Back at the main house, a deck overlooks a rolling lawn, mountain peaks on the horizon. In the restaurant, hunting lodge ephemera hangs over the fireplaces, and indie staples such as Mirah and Cat Power shuffle through the playlist.
Chef Ryan Tate, who earned a Michelin star in Tribeca before relocating upstate, laments the short growing season at mountain elevation, but he’s looking forward to the opening of a new farm in downtown Tannersville, right beside the high school.
Their crops supply the Inn’s kitchen with fresh local produce.
The cozy dining room, rustic, wood-paneled suites and attic billiards nook are exceptional, but a distinguished New York City chef is not – the Catskills is now home to expats from Brooklyn’s landmark Marlow & Sons and Diner, the Whitney Museum’s Untitled among others.
Shandaken
One such place is The Pines. On the route between Woodstock and Phoenicia, in the hamlet of Shandaken, the creekside outpost was a much-loved Italian eatery starting in the ’60s, right up until Woodstock native Jeremy Bernstein took it over.
A woodworker and indie rocker (and it shows), Bernstein takes pride in hosting visitors and locals alike for thoughtful food in a space he’s designed to feel like his own living room, appointed with floor-to-ceiling Sharpie murals of conifer forests and giant owls.
Upstairs guest rooms are underway.
Phoenicia
Around the corner on Route 28, Cioffi’s Phoenicia Diner has just been built out with an outdoor patio and a coffee-bar inside an Airstream trailer.
Its reopening in 2012 was right about the same time four intrepid New Yorkers bought an old cinder block motel down the street, now known as Graham & Co. This 20-room rustic minimalist motel offers highbrow coffee, palo santo and a swimming pool fed by an artesian spring.
Catskill
At the Catskills’ eastern front, the mountain range’s namesake town is unfurling into a more soulful version of its pastoral neighbor across the river, Hudson. In the past few months alone, a quiet Main Street has welcomed a new framing shop, haberdashery, candlemakers’ boutique and a studio for furniture made exclusively of reclaimed bowling alley wood.
Year-round residents bring a sense of community that strictly tourist towns can’t offer, plus there’s plenty for the weekender.
HiLo café and bar, opened by Brooklynites, serves up local bok choy with pan-fried garlic scapes and miso ranch alongside fernet cocktails, and their espresso shots come triple ristretto.
Some say they see a diverse new community of transplants coming together in the Catskills – a community that has fled (or been priced out of) other places (read: Brooklyn).

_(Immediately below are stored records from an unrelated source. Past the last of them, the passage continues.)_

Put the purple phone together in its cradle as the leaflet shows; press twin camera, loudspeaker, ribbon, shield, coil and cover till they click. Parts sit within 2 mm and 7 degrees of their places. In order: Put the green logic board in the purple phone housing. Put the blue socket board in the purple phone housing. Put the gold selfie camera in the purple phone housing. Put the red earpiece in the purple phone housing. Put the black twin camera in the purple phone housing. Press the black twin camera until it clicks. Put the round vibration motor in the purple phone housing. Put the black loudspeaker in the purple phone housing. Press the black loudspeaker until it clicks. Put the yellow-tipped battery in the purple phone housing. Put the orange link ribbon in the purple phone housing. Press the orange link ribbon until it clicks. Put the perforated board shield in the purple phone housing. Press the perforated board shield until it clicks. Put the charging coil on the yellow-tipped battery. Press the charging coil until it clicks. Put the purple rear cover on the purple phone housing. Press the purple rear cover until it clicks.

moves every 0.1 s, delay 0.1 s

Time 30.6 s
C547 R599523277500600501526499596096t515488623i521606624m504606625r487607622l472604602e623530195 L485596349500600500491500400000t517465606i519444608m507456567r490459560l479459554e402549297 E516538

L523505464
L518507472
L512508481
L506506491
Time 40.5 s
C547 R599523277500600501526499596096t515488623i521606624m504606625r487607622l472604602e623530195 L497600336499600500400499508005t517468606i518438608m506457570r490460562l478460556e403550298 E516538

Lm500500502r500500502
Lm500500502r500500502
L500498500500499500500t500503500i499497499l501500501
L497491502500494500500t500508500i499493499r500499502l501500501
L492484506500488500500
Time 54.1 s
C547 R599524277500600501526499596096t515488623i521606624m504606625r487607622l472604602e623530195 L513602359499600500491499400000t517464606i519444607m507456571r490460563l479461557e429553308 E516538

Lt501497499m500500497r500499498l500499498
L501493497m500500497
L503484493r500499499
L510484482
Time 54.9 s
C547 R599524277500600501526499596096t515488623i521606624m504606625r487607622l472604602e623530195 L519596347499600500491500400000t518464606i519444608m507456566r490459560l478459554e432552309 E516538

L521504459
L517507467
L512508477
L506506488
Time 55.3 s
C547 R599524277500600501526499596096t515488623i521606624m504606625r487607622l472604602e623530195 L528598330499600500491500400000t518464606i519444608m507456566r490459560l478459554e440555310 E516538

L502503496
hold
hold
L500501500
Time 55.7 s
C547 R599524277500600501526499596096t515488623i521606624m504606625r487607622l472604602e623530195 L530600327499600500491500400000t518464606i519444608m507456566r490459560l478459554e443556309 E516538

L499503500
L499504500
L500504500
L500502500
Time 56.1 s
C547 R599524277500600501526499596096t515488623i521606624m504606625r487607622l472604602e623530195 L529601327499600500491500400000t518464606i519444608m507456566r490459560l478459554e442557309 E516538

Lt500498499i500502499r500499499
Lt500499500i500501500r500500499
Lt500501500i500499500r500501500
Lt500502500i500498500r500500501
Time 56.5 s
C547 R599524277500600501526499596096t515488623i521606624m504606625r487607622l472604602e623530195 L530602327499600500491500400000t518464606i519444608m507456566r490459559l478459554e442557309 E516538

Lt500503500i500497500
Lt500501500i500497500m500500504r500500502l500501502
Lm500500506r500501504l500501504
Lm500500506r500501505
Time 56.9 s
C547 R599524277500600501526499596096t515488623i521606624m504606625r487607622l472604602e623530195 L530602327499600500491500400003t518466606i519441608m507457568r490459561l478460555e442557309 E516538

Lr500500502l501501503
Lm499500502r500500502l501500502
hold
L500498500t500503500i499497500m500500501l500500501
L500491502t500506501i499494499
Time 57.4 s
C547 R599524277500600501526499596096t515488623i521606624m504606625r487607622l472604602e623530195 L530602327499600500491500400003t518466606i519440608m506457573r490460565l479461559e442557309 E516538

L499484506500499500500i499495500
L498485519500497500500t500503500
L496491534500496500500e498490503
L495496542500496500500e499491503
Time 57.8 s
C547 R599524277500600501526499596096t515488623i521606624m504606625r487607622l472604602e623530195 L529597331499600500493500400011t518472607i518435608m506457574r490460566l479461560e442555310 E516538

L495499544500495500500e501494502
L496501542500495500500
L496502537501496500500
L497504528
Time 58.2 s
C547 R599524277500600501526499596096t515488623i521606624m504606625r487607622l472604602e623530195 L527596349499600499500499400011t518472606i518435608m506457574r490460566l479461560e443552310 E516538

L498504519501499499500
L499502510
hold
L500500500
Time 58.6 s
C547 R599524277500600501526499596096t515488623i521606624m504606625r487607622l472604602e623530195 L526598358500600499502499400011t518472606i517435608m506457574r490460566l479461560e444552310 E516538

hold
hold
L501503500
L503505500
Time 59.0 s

But Bernstein begs to differ: “I’m a hokey guy, maybe, but I believe in the magic of these hills. I don’t think it’s about ending up here because you didn’t want to be somewhere else – it’s the clean drinking water, the beautiful woods, the mountain hikes. People come here because of all this wild, beautiful place has to offer.”
Where to stay
Deer Mountain Inn, Tannersville
Foxfire Mountain House, Mount Tremper
Scribner’s Lodge, Hunter
Woodstock Way, Woodstock
Graham & Co, Phoenicia
Where to eat
Prospect at Scribner’s, Hunter
The Pines, Shandaken
Brushland Eating House, Bovina
Table On Ten, Bloomville
Phoenicia Diner, Phoenicia
Alexandra Marvar is a writer, photographer and frequent flier with roots in Brooklyn, the Catskills and Savannah.